59. The method of any of claims 54-57, wherein the small interfering nucleic acid capable of inhibiting expression of GAGE is a duplex having a sense strand consisting of

SEQ ID NO. 3 and an antisense strand consisting of SEQ ID NO. 4.

60. The method of any of claims 54-59, wherein the small interfering nucleic acid capable of inhibiting expression of XAGE is a duplex having a sense strand consisting of SEQ ID NO. 5 and an antisense strand consisting of SEQ ID NO. 6.

61. The method of any of claims 54-59, wherein the small interfering nucleic acid capable of inhibiting expression of XAGE is a duplex having a sense strand consisting of SEQ ID NO. 7 and an antisense strand consisting of SEQ ID NO. 8.

62. The method of any of claims 54-61 , wherein the small interfering nucleic acid capable of inhibiting expression of SSX is a duplex having a sense strand consisting of SEQ ID NO. 11 and an antisense strand consisting of SEQ ID NO. 12.

63. The method of any of claims 54-61 , wherein the small interfering nucleic acid capable of inhibiting expression of SSX is a duplex having a sense strand consisting of SEQ

ID NO. 21 and an antisense strand consisting of SEQ ID NO. 22.

64. The method of any of claims 54-63, wherein the small interfering nucleic acid capable of inhibiting expression of GAGE is a 27-mer siRNA or a small hairpin RNA.

65. The method of any of claims 54-63, wherein the small interfering nucleic acid capable of inhibiting expression of XAGE is a 27-mer siRNA or a small hairpin RNA.
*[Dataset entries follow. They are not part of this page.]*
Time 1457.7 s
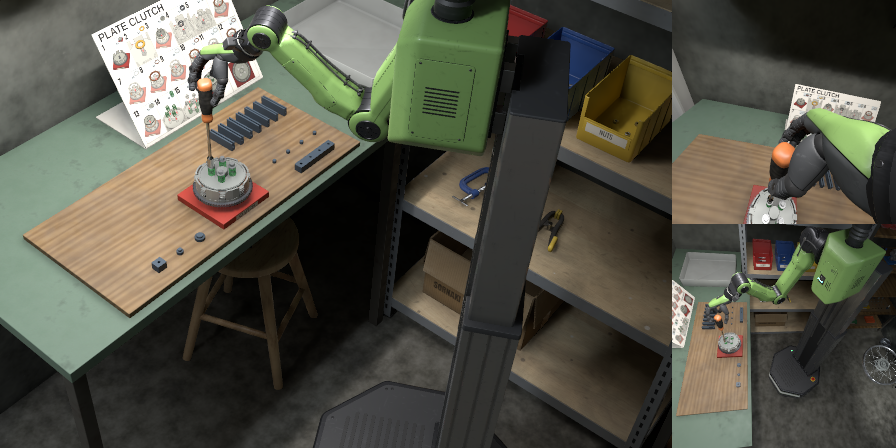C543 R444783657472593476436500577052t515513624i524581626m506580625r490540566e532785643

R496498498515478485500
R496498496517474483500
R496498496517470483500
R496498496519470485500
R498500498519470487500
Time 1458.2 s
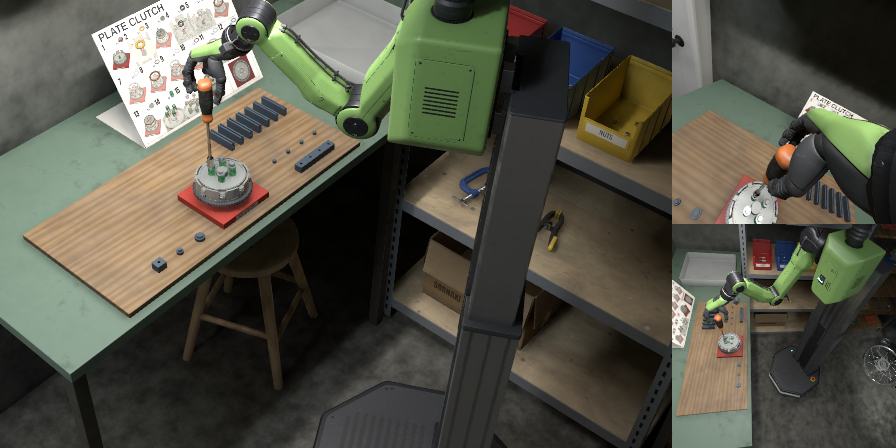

66. The method of any of claims 54-65, wherein the small interfering nucleic acid capable of inhibiting expression of SSX is a 27-mer siRNA or a small hairpin RNA.
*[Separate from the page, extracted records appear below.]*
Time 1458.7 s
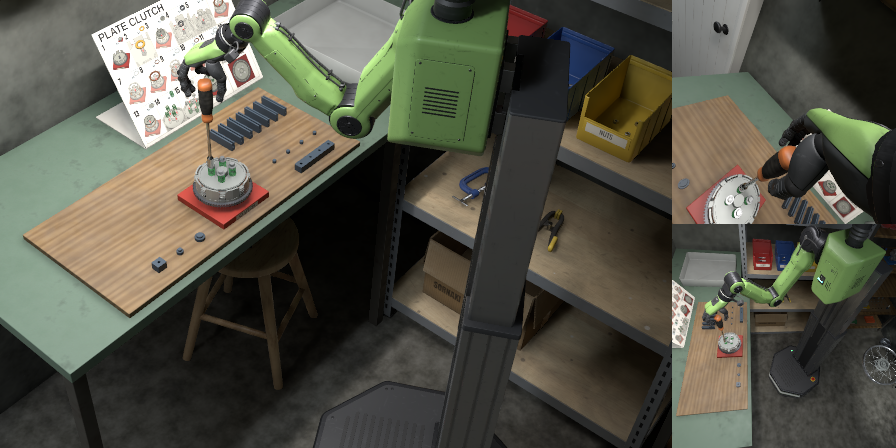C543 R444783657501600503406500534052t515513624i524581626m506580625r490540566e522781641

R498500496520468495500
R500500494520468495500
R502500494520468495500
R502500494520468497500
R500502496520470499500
67. The method of any of claims 53-66, wherein the cancer is a prostate cancer.

68. The method of any of claims 53-66, wherein the cancer is a skin cancer.

69. The method of claim 68, wherein the skin cancer is a melanoma.

70. The method of any of claims 53-66, wherein the cancer is a breast cancer.

71. The method of any of claims 53-66, wherein the cancer is a lung cancer.

72. The method of any of claims 53-71, wherein the individual has cancer.

73. The method of any of claims 53-72, further comprising determining if one or more cancer-testis antigens are expressed in the cancer, optionally wherein the determining is performed prior to administering the molecule(s).

74. The method of claim 73, wherein the one or more cancer-testis antigens is XAGE, GAGE, and/or SSX.

75. The method of claim 73 or 74, wherein the determining comprises obtaining a sample of the cancer from the individual.

76. The method of any of claims 53-75, wherein the molecule capable of inhibiting expression of XAGE, the molecule capable of inhibiting expression of GAGE, and/or the molecule capable of inhibiting expression of SSX is combined with a pharmaceutically acceptable carrier.